Source code in presto/create_types.py
def _create_smarts(
    mol: openff.toolkit.Molecule,
    idxs: tuple[int, ...],
    max_extend_distance: int = -1,
) -> str:
    """Create a mapped SMARTS representation of a molecule.

    Crucially, this uses MergeQueryHs to merge non-mapped
    hydrogens into their heavy atom.
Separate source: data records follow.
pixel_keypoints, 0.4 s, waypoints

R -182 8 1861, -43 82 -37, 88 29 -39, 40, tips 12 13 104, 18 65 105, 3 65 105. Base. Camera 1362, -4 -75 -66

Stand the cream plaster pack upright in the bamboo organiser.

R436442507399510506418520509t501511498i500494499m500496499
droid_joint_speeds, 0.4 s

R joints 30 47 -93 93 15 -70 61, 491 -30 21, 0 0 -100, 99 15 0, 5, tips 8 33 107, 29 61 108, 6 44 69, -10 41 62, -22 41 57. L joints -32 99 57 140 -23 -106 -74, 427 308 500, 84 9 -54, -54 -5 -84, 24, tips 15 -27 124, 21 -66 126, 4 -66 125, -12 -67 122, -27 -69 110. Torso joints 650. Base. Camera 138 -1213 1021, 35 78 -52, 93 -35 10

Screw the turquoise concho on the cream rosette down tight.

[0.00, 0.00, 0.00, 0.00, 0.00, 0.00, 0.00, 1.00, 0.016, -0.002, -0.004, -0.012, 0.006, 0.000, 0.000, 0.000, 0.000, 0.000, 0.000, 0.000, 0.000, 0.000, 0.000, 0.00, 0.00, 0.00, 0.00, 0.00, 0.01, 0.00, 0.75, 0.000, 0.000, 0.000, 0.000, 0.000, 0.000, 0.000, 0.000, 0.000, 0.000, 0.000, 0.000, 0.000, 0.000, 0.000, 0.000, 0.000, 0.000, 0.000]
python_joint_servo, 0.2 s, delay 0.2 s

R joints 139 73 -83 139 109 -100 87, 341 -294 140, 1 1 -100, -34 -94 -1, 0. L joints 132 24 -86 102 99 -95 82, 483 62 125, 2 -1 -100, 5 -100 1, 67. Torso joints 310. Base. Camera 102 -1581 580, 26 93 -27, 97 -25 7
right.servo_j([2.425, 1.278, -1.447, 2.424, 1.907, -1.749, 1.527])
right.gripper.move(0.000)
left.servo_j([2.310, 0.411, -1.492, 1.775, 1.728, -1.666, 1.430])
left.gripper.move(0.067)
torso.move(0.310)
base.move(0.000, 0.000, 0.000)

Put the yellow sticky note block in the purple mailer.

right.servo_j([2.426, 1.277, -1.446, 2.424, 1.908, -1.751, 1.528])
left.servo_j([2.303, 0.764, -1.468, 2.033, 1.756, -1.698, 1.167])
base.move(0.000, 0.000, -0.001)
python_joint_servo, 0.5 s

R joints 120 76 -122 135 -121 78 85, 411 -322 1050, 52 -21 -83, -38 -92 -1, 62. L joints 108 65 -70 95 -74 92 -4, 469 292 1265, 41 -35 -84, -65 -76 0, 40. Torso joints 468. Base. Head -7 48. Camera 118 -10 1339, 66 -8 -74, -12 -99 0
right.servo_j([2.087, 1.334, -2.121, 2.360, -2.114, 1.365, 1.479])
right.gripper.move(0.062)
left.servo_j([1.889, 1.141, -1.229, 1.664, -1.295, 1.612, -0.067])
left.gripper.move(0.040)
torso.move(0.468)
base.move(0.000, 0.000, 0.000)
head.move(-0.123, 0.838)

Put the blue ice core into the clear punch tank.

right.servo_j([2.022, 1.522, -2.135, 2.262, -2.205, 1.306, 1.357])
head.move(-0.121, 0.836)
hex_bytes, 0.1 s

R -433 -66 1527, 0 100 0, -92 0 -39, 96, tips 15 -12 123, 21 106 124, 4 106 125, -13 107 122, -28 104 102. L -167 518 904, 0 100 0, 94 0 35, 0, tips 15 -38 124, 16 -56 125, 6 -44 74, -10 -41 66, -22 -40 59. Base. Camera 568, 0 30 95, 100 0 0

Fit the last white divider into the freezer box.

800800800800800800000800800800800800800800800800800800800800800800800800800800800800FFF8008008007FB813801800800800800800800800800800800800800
This dramatically increases
    the speed of SMARTS matching in RDKit for complex SMARTS patterns
    (thanks to Niels Maeder for suggesting this!).

    Parameters
    ----------
    mol: openff.toolkit.Molecule
        The molecule to create SMARTS for.
    idxs: tuple[int, ...]
        Indices of the atoms to map (and from which to extend).
    max_extend_distance: int, default -1
        Maximum number of bonds to extend from the mapped atoms.
        If -1, include the entire molecule.

    Returns:
    -------
    str
        The SMARTS pattern with atom maps.
    """
    mol_rdkit = mol.to_rdkit()

    # Determine which atoms to include in the SMARTS
    if max_extend_distance == -1:
        # Include all atoms
        atoms_to_include = set(range(mol_rdkit.GetNumAtoms()))
    else:
        # Include atoms within max_extend_distance bonds from the mapped atoms
        atoms_to_include = set(idxs)
        for _ in range(max_extend_distance):
            new_atoms = set()
            for atom_idx in atoms_to_include:
                atom = mol_rdkit.GetAtomWithIdx(atom_idx)
                for neighbor in atom.GetNeighbors():
                    new_atoms.add(neighbor.GetIdx())
            atoms_to_include.update(new_atoms)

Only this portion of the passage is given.